When the couple drove their minivan to the police warehouse Monday to
pick up the healthy, cannabis-producing plants they remembered, their
plants were dead, dry and, in some cases, moldy.

Their attorney, Brian Vicente, said he plans to file a lawsuit on their
behalf on grounds that the couple’s property should have been returned
undamaged.

“It was kind of surreal,” said Vicente, who inventoried the material as
it was given back to the couple. “There were 50 different bags with
paperwork, some labeled ‘live’ marijuana plants. We opened them all, and
they were dead.”

Fort Collins police spokeswoman Rita Davis said the department did not
have a responsibility to care for the plants because the couple did not
have proper documentation under the state’s medical marijuana
constitutional amendment, which was approved by voters in 2000.

She said because there was no paperwork identifying the couple as
medical marijuana patients or medical marijuana providers, the case was
treated as a regular drug case.

“It would have been handled differently” if they had the proper
paperwork, Davis said.

While the couple did not have documentation at the time of the raid,
District Court Judge James Hiatt ruled the couple met the definition of
caregivers under the law.

Vicente said Jim and Lisa Masters proved they were providing marijuana
to several licensed medical marijuana patients.

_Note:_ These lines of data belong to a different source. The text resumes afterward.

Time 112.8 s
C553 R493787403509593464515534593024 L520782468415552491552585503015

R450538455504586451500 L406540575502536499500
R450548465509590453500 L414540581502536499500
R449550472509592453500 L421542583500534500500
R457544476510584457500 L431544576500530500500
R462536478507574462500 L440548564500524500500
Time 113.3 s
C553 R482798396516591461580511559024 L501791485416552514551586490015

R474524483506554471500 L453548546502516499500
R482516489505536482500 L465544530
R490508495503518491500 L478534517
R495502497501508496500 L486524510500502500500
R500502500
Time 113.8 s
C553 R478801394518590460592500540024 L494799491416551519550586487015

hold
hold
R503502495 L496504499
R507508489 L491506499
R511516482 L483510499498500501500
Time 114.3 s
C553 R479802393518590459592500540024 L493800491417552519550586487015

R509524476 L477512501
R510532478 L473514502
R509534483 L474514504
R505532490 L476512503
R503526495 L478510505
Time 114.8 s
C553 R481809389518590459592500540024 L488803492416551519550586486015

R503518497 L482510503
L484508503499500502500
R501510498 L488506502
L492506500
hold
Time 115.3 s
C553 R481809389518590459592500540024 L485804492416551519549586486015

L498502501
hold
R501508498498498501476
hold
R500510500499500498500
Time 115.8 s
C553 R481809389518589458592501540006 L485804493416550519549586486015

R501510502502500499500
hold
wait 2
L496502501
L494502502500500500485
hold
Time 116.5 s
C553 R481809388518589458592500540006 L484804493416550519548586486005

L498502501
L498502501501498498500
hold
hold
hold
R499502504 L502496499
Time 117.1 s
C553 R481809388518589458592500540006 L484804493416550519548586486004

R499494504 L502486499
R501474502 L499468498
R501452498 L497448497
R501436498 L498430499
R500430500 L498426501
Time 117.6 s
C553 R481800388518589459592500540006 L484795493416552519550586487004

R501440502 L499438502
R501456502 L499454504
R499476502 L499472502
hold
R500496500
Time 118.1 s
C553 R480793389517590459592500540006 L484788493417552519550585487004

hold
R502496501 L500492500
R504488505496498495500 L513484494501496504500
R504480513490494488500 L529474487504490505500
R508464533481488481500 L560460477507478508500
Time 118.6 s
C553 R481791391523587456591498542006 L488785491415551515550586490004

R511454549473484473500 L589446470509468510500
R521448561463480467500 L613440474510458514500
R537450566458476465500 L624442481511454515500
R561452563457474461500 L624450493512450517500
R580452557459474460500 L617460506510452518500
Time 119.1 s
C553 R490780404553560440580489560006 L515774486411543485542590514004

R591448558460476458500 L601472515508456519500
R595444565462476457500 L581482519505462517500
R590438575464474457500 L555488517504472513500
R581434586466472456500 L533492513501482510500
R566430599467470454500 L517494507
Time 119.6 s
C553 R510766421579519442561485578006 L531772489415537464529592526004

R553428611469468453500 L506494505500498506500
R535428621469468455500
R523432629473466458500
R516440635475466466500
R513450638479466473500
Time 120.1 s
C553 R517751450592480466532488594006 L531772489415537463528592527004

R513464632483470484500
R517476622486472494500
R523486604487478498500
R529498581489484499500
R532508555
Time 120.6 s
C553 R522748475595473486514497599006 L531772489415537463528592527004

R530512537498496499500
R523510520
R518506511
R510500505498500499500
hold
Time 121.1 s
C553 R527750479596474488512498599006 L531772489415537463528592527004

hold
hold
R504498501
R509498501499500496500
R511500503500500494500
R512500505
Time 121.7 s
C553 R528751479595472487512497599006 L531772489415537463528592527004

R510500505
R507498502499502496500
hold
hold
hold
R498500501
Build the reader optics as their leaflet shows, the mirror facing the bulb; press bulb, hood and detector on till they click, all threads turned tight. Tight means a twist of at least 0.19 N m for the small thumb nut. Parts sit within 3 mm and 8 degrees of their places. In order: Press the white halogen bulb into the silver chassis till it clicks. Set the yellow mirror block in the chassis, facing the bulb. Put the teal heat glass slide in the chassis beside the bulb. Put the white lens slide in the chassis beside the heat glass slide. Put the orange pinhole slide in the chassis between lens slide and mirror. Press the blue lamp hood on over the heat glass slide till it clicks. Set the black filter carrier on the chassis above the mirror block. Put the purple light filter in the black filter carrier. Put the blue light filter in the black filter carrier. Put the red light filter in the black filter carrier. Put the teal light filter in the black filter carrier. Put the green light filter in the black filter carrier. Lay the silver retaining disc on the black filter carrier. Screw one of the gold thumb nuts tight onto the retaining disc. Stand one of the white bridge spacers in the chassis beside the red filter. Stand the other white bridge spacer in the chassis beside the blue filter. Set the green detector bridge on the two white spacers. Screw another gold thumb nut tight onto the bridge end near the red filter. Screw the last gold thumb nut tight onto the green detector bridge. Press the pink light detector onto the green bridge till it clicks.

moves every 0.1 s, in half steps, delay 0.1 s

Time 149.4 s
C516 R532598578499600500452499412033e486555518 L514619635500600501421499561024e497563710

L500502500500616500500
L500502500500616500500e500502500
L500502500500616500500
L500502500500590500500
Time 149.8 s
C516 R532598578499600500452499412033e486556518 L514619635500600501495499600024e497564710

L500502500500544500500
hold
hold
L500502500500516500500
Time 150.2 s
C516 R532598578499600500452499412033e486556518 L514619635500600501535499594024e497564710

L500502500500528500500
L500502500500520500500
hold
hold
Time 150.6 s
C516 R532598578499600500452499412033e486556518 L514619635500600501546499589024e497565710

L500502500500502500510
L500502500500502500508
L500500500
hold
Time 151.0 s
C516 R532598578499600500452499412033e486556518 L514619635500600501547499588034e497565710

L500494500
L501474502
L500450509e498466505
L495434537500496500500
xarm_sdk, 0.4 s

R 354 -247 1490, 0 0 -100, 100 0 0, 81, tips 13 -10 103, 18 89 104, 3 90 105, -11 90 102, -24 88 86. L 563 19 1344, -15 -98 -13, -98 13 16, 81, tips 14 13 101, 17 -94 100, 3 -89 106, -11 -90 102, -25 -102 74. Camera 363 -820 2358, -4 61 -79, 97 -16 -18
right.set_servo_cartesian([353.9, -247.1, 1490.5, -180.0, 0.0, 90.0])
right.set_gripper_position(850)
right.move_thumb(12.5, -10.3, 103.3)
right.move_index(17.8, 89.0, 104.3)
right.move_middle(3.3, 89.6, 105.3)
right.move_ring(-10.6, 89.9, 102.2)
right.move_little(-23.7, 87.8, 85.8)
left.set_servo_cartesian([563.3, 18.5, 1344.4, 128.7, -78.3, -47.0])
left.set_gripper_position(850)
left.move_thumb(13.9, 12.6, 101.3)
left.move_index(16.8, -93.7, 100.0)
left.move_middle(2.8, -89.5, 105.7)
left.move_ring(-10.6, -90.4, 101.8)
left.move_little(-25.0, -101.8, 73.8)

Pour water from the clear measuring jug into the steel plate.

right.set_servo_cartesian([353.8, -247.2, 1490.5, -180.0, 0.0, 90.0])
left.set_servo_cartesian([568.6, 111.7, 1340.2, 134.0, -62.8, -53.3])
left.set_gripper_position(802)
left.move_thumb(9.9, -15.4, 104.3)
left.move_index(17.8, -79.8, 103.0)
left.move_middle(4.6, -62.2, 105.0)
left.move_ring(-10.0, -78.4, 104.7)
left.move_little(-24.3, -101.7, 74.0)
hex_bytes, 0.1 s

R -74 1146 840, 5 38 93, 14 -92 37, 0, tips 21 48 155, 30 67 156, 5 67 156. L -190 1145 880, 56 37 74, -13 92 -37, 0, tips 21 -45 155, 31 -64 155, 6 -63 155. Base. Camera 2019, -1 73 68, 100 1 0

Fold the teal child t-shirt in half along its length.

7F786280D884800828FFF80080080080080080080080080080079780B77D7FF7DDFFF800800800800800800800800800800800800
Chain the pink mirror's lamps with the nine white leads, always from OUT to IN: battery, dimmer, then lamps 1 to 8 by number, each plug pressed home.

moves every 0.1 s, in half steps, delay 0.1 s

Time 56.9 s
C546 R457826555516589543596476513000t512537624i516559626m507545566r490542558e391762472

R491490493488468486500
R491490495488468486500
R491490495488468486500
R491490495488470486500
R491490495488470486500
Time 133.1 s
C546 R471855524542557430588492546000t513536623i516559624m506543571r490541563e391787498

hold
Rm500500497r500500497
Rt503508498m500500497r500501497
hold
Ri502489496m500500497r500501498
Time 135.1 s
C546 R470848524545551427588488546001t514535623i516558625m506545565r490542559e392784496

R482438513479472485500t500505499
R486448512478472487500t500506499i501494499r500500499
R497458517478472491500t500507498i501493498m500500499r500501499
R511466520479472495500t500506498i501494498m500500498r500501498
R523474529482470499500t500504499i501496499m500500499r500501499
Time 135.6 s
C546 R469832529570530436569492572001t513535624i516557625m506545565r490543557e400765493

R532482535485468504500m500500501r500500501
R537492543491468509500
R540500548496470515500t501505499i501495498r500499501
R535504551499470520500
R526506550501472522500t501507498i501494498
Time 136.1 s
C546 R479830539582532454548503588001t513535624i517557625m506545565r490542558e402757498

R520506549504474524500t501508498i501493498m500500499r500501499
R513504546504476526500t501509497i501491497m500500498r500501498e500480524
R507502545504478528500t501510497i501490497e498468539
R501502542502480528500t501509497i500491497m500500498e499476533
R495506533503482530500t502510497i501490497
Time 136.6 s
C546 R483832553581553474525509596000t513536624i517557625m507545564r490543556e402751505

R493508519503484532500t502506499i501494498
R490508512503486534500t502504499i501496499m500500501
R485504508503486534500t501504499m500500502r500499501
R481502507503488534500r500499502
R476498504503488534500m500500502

“This is a great victory for medical marijuana patients,” James Masters
said in a statement. “While I am disappointed by the condition of the
plants, it is a relief to have them returned. I just hope other patients
won’t have to suffer as I have.”

Garfield County Sheriff Lou Vallario is among several law-enforcement
officials who have criticized the law, saying it compels police to grow
the illegal plant to prove a case. In November 2005, prosecutors dropped
a case after deputies destroyed 130 plants seized at an apartment.
Officials submitted photos and cuttings of the plant, but a judge said
the actual living plants had to be presented as evidence.